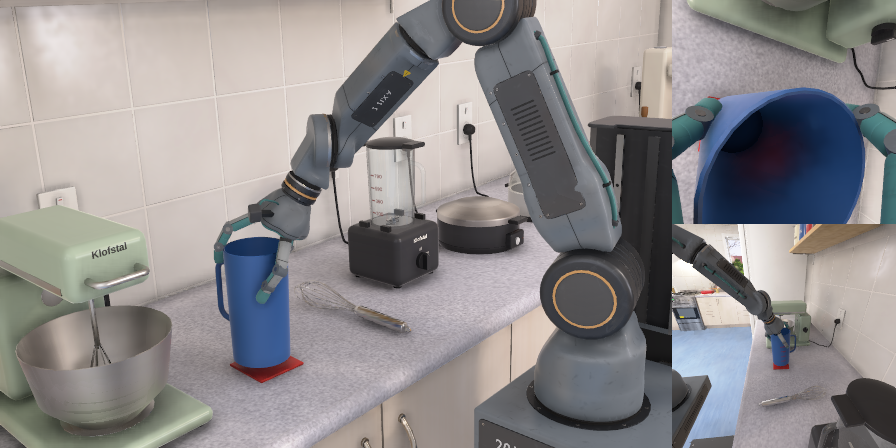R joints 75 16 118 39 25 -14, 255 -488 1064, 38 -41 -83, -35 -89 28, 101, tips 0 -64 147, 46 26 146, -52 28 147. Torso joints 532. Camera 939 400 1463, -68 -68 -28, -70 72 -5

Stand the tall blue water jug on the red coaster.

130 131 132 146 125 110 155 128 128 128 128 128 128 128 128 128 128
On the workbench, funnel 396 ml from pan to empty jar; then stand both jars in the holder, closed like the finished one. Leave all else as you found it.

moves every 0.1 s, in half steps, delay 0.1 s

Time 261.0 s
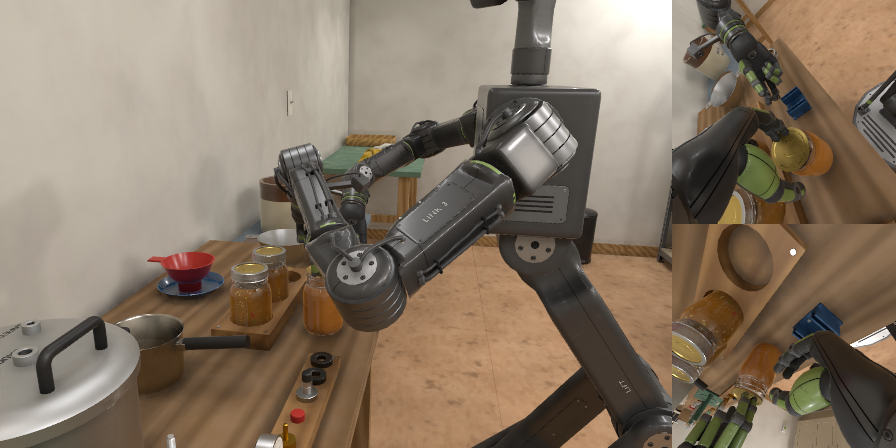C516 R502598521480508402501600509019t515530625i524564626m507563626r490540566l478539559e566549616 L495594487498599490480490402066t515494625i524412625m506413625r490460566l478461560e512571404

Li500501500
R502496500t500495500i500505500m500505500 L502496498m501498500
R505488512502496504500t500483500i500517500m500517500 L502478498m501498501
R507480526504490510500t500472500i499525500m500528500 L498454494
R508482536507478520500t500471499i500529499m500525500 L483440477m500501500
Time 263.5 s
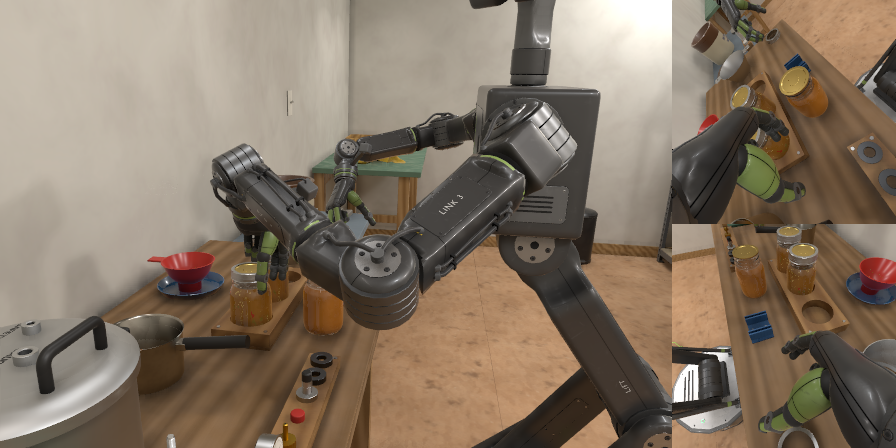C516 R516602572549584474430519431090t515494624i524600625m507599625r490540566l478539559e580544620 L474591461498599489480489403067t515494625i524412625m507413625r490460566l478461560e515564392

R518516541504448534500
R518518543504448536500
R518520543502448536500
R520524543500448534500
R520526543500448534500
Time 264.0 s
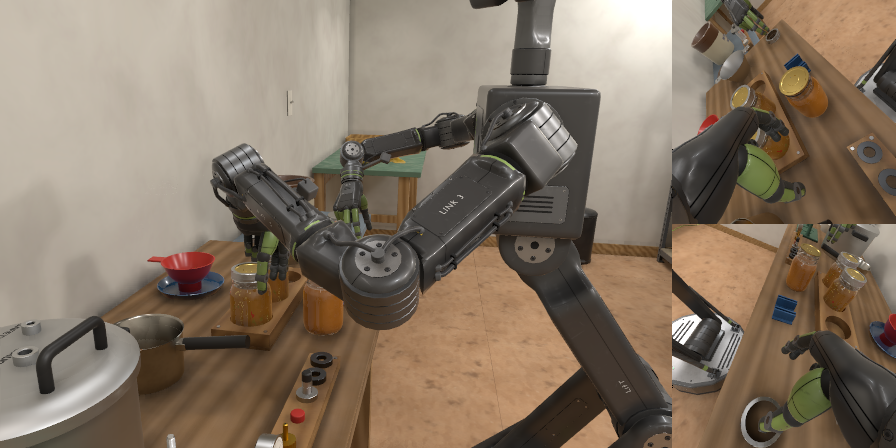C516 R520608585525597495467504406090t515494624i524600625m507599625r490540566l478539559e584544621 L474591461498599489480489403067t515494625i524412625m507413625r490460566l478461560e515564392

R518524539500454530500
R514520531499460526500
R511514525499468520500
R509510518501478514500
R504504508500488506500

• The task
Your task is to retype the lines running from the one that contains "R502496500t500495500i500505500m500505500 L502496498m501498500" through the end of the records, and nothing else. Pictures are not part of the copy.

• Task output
R502496500t500495500i500505500m500505500 L502496498m501498500
R505488512502496504500t500483500i500517500m500517500 L502478498m501498501
R507480526504490510500t500472500i499525500m500528500 L498454494
R508482536507478520500t500471499i500529499m500525500 L483440477m500501500
Time 263.5 s
C516 R516602572549584474430519431090t515494624i524600625m507599625r490540566l478539559e580544620 L474591461498599489480489403067t515494625i524412625m507413625r490460566l478461560e515564392

R518516541504448534500
R518518543504448536500
R518520543502448536500
R520524543500448534500
R520526543500448534500
Time 264.0 s
C516 R520608585525597495467504406090t515494624i524600625m507599625r490540566l478539559e584544621 L474591461498599489480489403067t515494625i524412625m507413625r490460566l478461560e515564392

R518524539500454530500
R514520531499460526500
R511514525499468520500
R509510518501478514500
R504504508500488506500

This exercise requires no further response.